I have a 3-dimensional matrix
import numpy as np
matrix = np.random.randn(100,10,500)
- X - dimension : samples of data
- Y - dimension : parameter/variable type
- Z - dimension : location
In the above matrix, there are 100 samples for 10 variables at 500 locations. For example, if I index variable #1, then I have 100 samples of that variable (spanning 20 seconds) at each of the 500 locations.

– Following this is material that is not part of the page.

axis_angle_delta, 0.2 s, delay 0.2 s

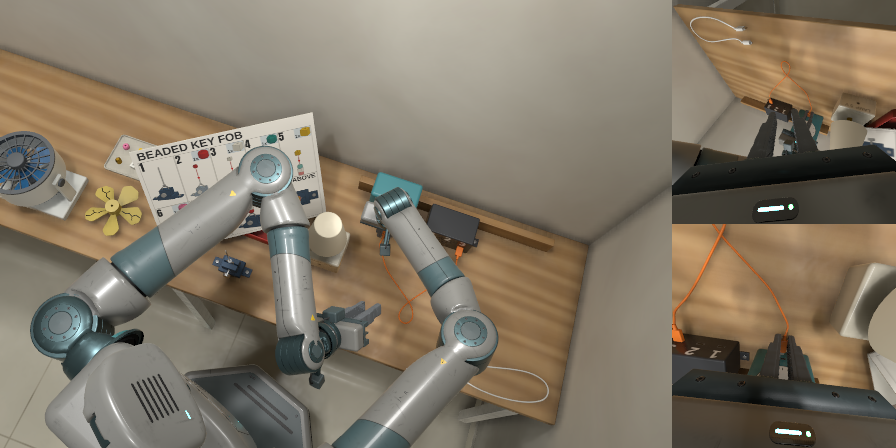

I need to identify which samples of data and which locations match certain criteria. Matches are per matrix (indexing a particular variable/parameter) and would be in pairs, describing the sample and location of where the criteria matched. For example, a match for the above 3D matrix would be at sample = 50
and location = 31
. There could be multiple pairs of matches. I generally return this as an array
of tuples
, where each tuple
contains the sample and location number.
The criteria could specify one or more:
- Ranges of values : between -1.0 and 5.5 for example
- Individual values : value must == 1.39 for example
These ranges and individual values can be specified for one or more:
- Variables/parameters
For example:
- Parameter #1 (Y-index = 0) : (-1.0 to 5.5) or (10.3 to 12.1) or 20.32
- Parameter #5 (Y-index = 4) : 10.0 or (1.0 to 800.0)
- Parameter #8 (Y-index = 7) : (50.0 to 100.0)
Additionally, I would need the ability to invert the criteria, for example:
- Parameter #1 (Y-index = 0) : NOT ( (-1.0 to 5.5) or (10.3 to 12.1) or 20.32 )
I would need to have a list of tuples indicating the sample index (X-axis) and location index (Z-axis), where Parameter #1 and Parameter #5 and Parameter #8 match their conditions in the 3D matrix.
I've been looking at intersect1D
. I've also been using np.where
in a loop, which is very very inefficient, such as:
import numpy as np
matrix = np.random.randn(100,10,500)
net_array = None
for parameter in parameters:
total_result = None
for lower_range_value, upper_range_value in range_values[parameter]:
result = np.where( (matrix[:,parameter,:] >= lower_range_value) & (matrix[:,parameter,:] <= upper_range_value)
if result[0].size > 0:
if type(total_result) == type(None):
total_result = result
else:
concat_0 = np.concatenate( (total_result[0], result[0]) )
concat_1 = np.concatenate( (total_result[1], result[1]) )
total_result = (concat_0,concat_1)
for discrete_value in discrete_values[parameter]:
result = np.where( matrix[:,parameter,:] == threshold )
if result[0].size > 0:
if type(total_result) == type(None):
total_result = result
else:
concat_0 = np.concatenate( (total_result[0], result[0]) )
concat_1 = np.concatenate( (total_result[1], result[1]) )
total_result = (concat_0,concat_1)
if type(total_result) != type(None):
if type(net_array) == type(None):
net_array = np.stack( [ total_result[0] , total_result[1] ] , axis = -1)
else:
stacked_total_result = np.stack( [ total_result[0] , total_result[1] ] , axis=-1 )
match_indexes = (net_array[:,None] == stacked_total_result).all(-1).any(1)
net_array = net_array[match_indexes]
if np.any(match_indexes) == False:
break
Is there an efficient way of finding the sample index (X-axis) and location index (Z-axis) where one or more parameters (Y-axis) each match their criteria?